After talk of an “urgent agenda” for President Obama’s visit to Israel in the spring, U.S. officials were working at reducing expectations and anxieties on Thursday.

Ambassador Dan Shapiro redefined the visit as a display of the close ties between the two countries, according to The Jerusalem Post.

A breakthrough in Mideast peacemaking “is not the purpose of this visit,” said White House spokesman Jay Carney, adding that Obama would not be bringing a new peace plan with him.

Shapiro also dismissed speculation on Wednesday of a hidden political agenda in the form of influencing the Israeli government coalition talks.

“Obviously we don’t play a role and have no intention of interfering in Israeli coalition negotiations,” Shapiro told the Post, responding to claims that the American president  might aiming for more liberal figures, such as Yair Lapid and Tzipi Livni, to join the government.

One Israeli government official agreed with Shapiro, saying it was “provincial” to think that the U.S. president’s decision to go to Amman, Yerushalayim and Ramallah might be geared to getting his political preferences in the next government.

“I don’t think he thinks in those terms,” the official said.

Danny Ayalon, who recently stepped down as Israel’s deputy foreign minister, said that the altered political configuration in the country was cause for cautious optimism.

“The next government may have more wiggle room because of the coalition,” Ayalon said.

Although details of Obama’s visit have not been made public yet officially, Ayalon said that the president intends to hold a joint meeting with Prime Minister Binyamin Netanyahu and Palestinian Authority President Mahmoud Abbas, Arutz Sheva reported. He said a meeting of the three together was already in the works.

The last time Obama came to the Middle East, he skipped Israel altogether. This time, Obama seems to be trying to “correct his error by visiting Israel first when he comes to the Middle East,” Ayalon stated. “The purpose of the visit, it appears to me, is to restore the United States to its chief role in the Mideast peace process.

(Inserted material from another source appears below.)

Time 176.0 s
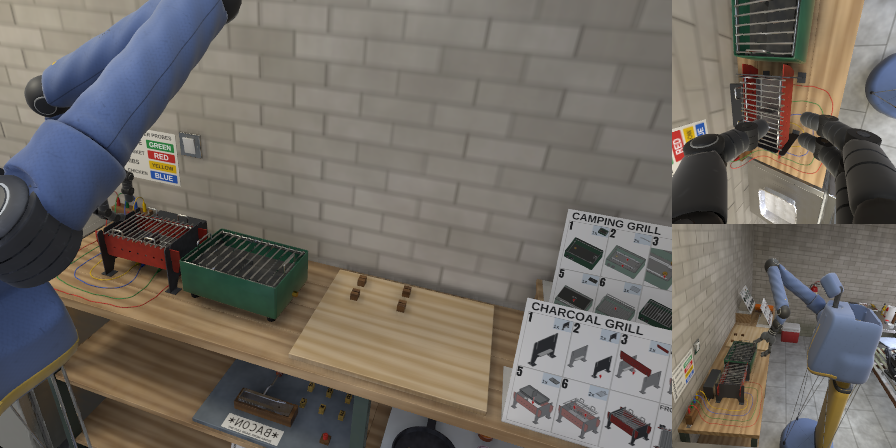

“After the polite talk, Obama and Bibi will get down to cases,”Ayalon continued; specifically “joint actions to prevent Iran from getting nuclear weapons, the neutralization of the major threats against Israel in the wake of the fall of Bashar al-Assad and the unrest in the Arab world, and restoring the peace process. These are the three topics the two will speak about, in the order of their importance,” he predicted.

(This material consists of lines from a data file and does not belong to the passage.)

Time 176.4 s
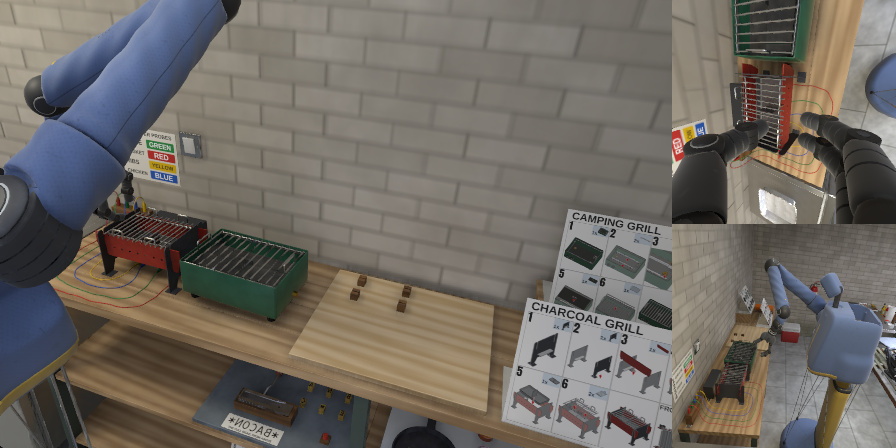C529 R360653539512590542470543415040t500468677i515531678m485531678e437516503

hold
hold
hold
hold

Although the White House claims that it has nothing “special” planned for this trip, “when the leader of the most powerful country in the world leaves his country for a visit abroad, it’s logical to expect that some understandings are already in place. There is no doubt that at this moment there is active and spirited discussion on a Netanyahu-Abbas-Obama summit, that perhaps even King Abdullah of Jordan will attend as well.

“The news of the visit even while coalition talks are going strong, shows that the world is not waiting for us,” Ayalon added.